By common law police officers owe to the general public a duty to enforce the criminal law: see Reg. v. Commissioner of Police of the Metropolis, Ex parte Blackburn [1968] 2 Q.B. 118. That duty may be enforced by mandamus, at the instance of one having title to sue. But as that case shows, a chief officer of police has a wide discretion as to the manner in which the duty is discharged. It is for him to decide how available resources should be deployed, whether particular lines of inquiry should or should not be followed and even whether or not certain crimes should be prosecuted. It is only if his decision upon such matters is such as no reasonable chief officer of police would arrive at that someone with an interest to do so may be in a position to have recourse to judicial review. So the common law, while laying upon chief officers of police an obligation to enforce the law, makes no specific requirements as to the manner in which the obligation is to be discharged. That is not a situation where there can readily be inferred an intention of the common law to create a duty towards individual members of the public. [31]
His Lordship then went on to consider issues of immunity from suit and held:-
That is sufficient for the disposal of the appeal. But in my opinion there is another reason why an action for damages in negligence should not lie against the police in circumstances such as those of the present case, and that is public policy. In Yuen Kun Yeu v. Attorney General of Hong Kong [1988] A.C. 175, 193, I expressed the view that the category of cases where the second stage of Lord Wilberforce’s two stage test in Anns v. Merton London Borough Council [1978] AC 728, 752 might fall to be applied was a limited one, one example of that category being Rondel v. Worsley [1969] 1 AC 191. Application of that second stage is, however, capable of constituting a separate and independent ground for holding that the existence of liability in negligence should not be entertained. Potential existence of such liability may in many instances be in the general public interest, as tending towards the observance of a higher standard of care in the carrying on of various different types of activity. I do not, however, consider that this can be said of police activities. The general sense of public duty which motivates police forces is unlikely to be appreciably reinforced by the imposition of such liability so far as concerns their function in the investigation and suppression of crime. From time to time they make mistakes in the exercise of that function, but it is not to be doubted that they apply their best endeavours to the performance of it. In
some instances the imposition of liability may lead to the exercise of a function being carried on in a detrimentally defensive frame of mind. The possibility of this happening in relation to the investigative operations of the police cannot be excluded. Further it would be reasonable to expect that if potential liability were to be imposed it would be not uncommon for actions to be raised against police forces on the ground that they had failed to catch some criminal as soon as they might have done, with the result that he went on to commit further crimes.

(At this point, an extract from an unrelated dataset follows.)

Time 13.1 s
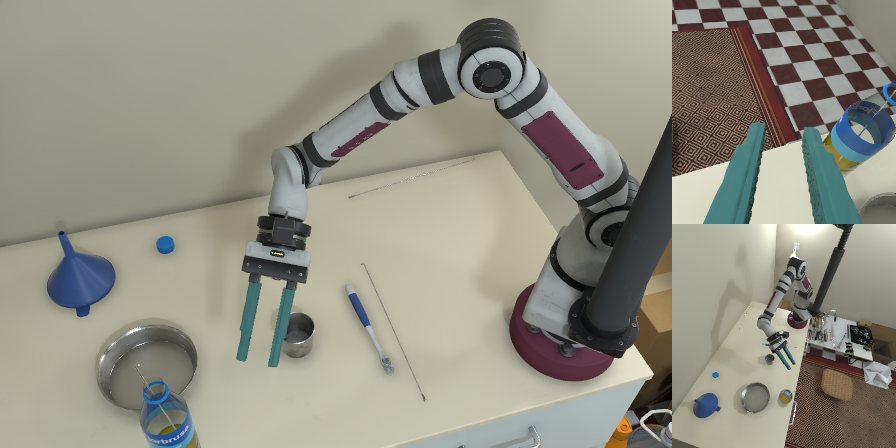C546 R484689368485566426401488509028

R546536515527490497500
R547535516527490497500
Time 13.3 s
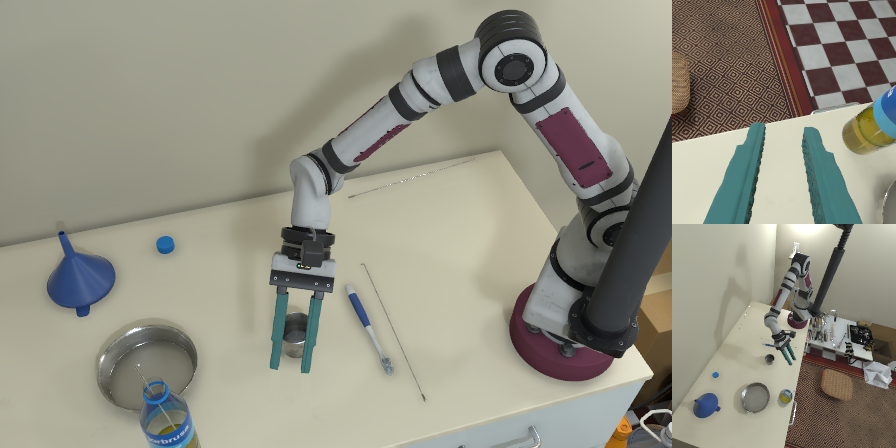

While some such actions might involve allegations of a simple and straightforward type of failure - for example that a police officer negligently tripped and fell while pursuing a burglar - others would be likely to enter deeply into the general nature of a police investigation, as indeed the present action would seek to do. The manner of conduct of such an investigation must necessarily involve a variety of decisions to be made on matters of policy and discretion, for example as to which particular line of inquiry is most advantageously to be pursued and what is the most advantageous way to deploy the available resources. Many such decisions would not be regarded by the courts as appropriate to be called in question, yet elaborate investigation of the facts might be necessary to ascertain whether or not this was so. A great deal of police time, trouble and expense might be expected to have to be put into the preparation of the defence to the action and the attendance of witnesses at the trial. The result would be a significant diversion of police manpower and attention from their most important function, that of the suppression of crime. Closed investigations would require to be reopened and retraversed, not with the object of bringing any criminal to justice but to ascertain whether or not they had been competently conducted. I therefore consider that Glidewell L.J., in his judgment in the Court of Appeal in the present case [1988] Q.B. 60, 76, was right to take the view that the police were immune from an action of this kind on grounds similar to those which in Rondel v. Worsley [1969] 1 A.C. 191 were held to render a barrister immune from actions for negligence in his conduct of proceedings in court. [32]
31. [1989] AC 53, 59 (Lord Keith)
32. [1989] AC 53, 63 – 64 (Lord Keith)
-
Lord Templeman said to a similar effect:-
The present action could not consider whether the training of the West Yorkshire police force is sufficiently thorough, whether the selection of candidates for appointment or promotion is defective, whether rates of pay are sufficient to attract recruits of the required calibre, whether financial restrictions prevent the provision of modern equipment and facilities, or whether the Yorkshire police force is clever enough and if not, what can and ought to be done about it. The present action could only investigate whether an individual member of the police force conscientiously carrying out his duty was negligent when he was bemused by contradictory information or overlooked significant information or failed to draw inferences which later appeared to be obvious. That kind of investigation would not achieve the object which Mrs. Hill desires. The efficiency of a police force can only be investigated by an enquiry instituted by the national or local authorities which are responsible to the electorate for that efficiency.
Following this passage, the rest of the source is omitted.